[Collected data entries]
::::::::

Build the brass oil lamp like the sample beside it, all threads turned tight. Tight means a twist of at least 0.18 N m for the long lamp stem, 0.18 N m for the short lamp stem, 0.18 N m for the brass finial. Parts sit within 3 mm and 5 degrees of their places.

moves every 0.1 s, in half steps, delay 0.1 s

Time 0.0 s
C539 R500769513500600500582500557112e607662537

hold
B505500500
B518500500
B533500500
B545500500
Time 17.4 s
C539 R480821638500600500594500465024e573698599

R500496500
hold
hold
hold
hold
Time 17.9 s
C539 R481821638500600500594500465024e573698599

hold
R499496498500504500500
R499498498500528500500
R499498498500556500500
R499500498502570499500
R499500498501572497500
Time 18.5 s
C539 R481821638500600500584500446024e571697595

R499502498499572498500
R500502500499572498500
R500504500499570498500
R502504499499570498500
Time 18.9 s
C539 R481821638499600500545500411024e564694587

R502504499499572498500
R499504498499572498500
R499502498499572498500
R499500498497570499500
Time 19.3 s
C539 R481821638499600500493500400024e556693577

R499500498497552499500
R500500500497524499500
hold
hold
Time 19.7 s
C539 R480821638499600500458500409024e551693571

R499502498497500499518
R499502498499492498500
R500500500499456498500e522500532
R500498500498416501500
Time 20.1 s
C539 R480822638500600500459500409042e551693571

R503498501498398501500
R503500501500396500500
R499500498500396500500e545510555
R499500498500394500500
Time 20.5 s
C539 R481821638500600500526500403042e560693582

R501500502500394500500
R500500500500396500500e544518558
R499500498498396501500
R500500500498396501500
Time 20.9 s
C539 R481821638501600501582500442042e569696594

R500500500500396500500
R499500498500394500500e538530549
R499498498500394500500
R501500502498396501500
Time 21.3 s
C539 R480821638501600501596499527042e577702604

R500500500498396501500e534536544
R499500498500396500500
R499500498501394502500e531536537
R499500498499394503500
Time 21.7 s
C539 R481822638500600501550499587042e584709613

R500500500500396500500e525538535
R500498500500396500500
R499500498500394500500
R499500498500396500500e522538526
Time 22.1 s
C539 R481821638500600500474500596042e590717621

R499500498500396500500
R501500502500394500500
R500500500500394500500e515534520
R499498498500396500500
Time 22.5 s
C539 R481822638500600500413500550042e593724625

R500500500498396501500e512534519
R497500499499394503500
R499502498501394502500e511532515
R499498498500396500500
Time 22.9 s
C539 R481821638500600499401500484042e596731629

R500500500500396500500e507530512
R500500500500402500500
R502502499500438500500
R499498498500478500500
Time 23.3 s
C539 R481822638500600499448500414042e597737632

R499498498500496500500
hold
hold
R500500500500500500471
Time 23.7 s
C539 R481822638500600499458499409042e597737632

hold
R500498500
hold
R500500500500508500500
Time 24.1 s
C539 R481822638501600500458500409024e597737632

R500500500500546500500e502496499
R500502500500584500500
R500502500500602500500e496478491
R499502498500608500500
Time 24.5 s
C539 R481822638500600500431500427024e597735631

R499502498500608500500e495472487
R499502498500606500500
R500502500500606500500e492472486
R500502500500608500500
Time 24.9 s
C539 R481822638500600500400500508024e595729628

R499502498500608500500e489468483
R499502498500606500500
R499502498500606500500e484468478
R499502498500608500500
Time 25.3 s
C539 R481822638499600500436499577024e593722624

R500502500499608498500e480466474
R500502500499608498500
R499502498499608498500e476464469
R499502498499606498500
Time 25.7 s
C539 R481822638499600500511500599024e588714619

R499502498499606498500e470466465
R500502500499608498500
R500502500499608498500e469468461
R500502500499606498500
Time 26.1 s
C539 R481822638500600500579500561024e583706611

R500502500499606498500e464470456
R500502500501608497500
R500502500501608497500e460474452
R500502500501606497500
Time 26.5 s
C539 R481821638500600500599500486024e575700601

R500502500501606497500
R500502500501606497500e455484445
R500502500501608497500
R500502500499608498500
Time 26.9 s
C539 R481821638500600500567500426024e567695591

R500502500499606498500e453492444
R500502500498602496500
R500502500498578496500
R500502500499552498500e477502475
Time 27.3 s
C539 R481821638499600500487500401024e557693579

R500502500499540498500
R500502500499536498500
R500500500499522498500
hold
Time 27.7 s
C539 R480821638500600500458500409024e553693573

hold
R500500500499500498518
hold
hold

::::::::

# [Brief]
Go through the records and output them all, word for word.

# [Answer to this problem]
Build the brass oil lamp like the sample beside it, all threads turned tight. Tight means a twist of at least 0.18 N m for the long lamp stem, 0.18 N m for the short lamp stem, 0.18 N m for the brass finial. Parts sit within 3 mm and 5 degrees of their places.

moves every 0.1 s, in half steps, delay 0.1 s

Time 0.0 s
C539 R500769513500600500582500557112e607662537

hold
B505500500
B518500500
B533500500
B545500500
Time 17.4 s
C539 R480821638500600500594500465024e573698599

R500496500
hold
hold
hold
hold
Time 17.9 s
C539 R481821638500600500594500465024e573698599

hold
R499496498500504500500
R499498498500528500500
R499498498500556500500
R499500498502570499500
R499500498501572497500
Time 18.5 s
C539 R481821638500600500584500446024e571697595

R499502498499572498500
R500502500499572498500
R500504500499570498500
R502504499499570498500
Time 18.9 s
C539 R481821638499600500545500411024e564694587

R502504499499572498500
R499504498499572498500
R499502498499572498500
R499500498497570499500
Time 19.3 s
C539 R481821638499600500493500400024e556693577

R499500498497552499500
R500500500497524499500
hold
hold
Time 19.7 s
C539 R480821638499600500458500409024e551693571

R499502498497500499518
R499502498499492498500
R500500500499456498500e522500532
R500498500498416501500
Time 20.1 s
C539 R480822638500600500459500409042e551693571

R503498501498398501500
R503500501500396500500
R499500498500396500500e545510555
R499500498500394500500
Time 20.5 s
C539 R481821638500600500526500403042e560693582

R501500502500394500500
R500500500500396500500e544518558
R499500498498396501500
R500500500498396501500
Time 20.9 s
C539 R481821638501600501582500442042e569696594

R500500500500396500500
R499500498500394500500e538530549
R499498498500394500500
R501500502498396501500
Time 21.3 s
C539 R480821638501600501596499527042e577702604

R500500500498396501500e534536544
R499500498500396500500
R499500498501394502500e531536537
R499500498499394503500
Time 21.7 s
C539 R481822638500600501550499587042e584709613

R500500500500396500500e525538535
R500498500500396500500
R499500498500394500500
R499500498500396500500e522538526
Time 22.1 s
C539 R481821638500600500474500596042e590717621

R499500498500396500500
R501500502500394500500
R500500500500394500500e515534520
R499498498500396500500
Time 22.5 s
C539 R481822638500600500413500550042e593724625

R500500500498396501500e512534519
R497500499499394503500
R499502498501394502500e511532515
R499498498500396500500
Time 22.9 s
C539 R481821638500600499401500484042e596731629

R500500500500396500500e507530512
R500500500500402500500
R502502499500438500500
R499498498500478500500
Time 23.3 s
C539 R481822638500600499448500414042e597737632

R499498498500496500500
hold
hold
R500500500500500500471
Time 23.7 s
C539 R481822638500600499458499409042e597737632

hold
R500498500
hold
R500500500500508500500
Time 24.1 s
C539 R481822638501600500458500409024e597737632

R500500500500546500500e502496499
R500502500500584500500
R500502500500602500500e496478491
R499502498500608500500
Time 24.5 s
C539 R481822638500600500431500427024e597735631

R499502498500608500500e495472487
R499502498500606500500
R500502500500606500500e492472486
R500502500500608500500
Time 24.9 s
C539 R481822638500600500400500508024e595729628

R499502498500608500500e489468483
R499502498500606500500
R499502498500606500500e484468478
R499502498500608500500
Time 25.3 s
C539 R481822638499600500436499577024e593722624

R500502500499608498500e480466474
R500502500499608498500
R499502498499608498500e476464469
R499502498499606498500
Time 25.7 s
C539 R481822638499600500511500599024e588714619

R499502498499606498500e470466465
R500502500499608498500
R500502500499608498500e469468461
R500502500499606498500
Time 26.1 s
C539 R481822638500600500579500561024e583706611

R500502500499606498500e464470456
R500502500501608497500
R500502500501608497500e460474452
R500502500501606497500
Time 26.5 s
C539 R481821638500600500599500486024e575700601

R500502500501606497500
R500502500501606497500e455484445
R500502500501608497500
R500502500499608498500
Time 26.9 s
C539 R481821638500600500567500426024e567695591

R500502500499606498500e453492444
R500502500498602496500
R500502500498578496500
R500502500499552498500e477502475
Time 27.3 s
C539 R481821638499600500487500401024e557693579

R500502500499540498500
R500502500499536498500
R500500500499522498500
hold
Time 27.7 s
C539 R480821638500600500458500409024e553693573

hold
R500500500499500498518
hold
hold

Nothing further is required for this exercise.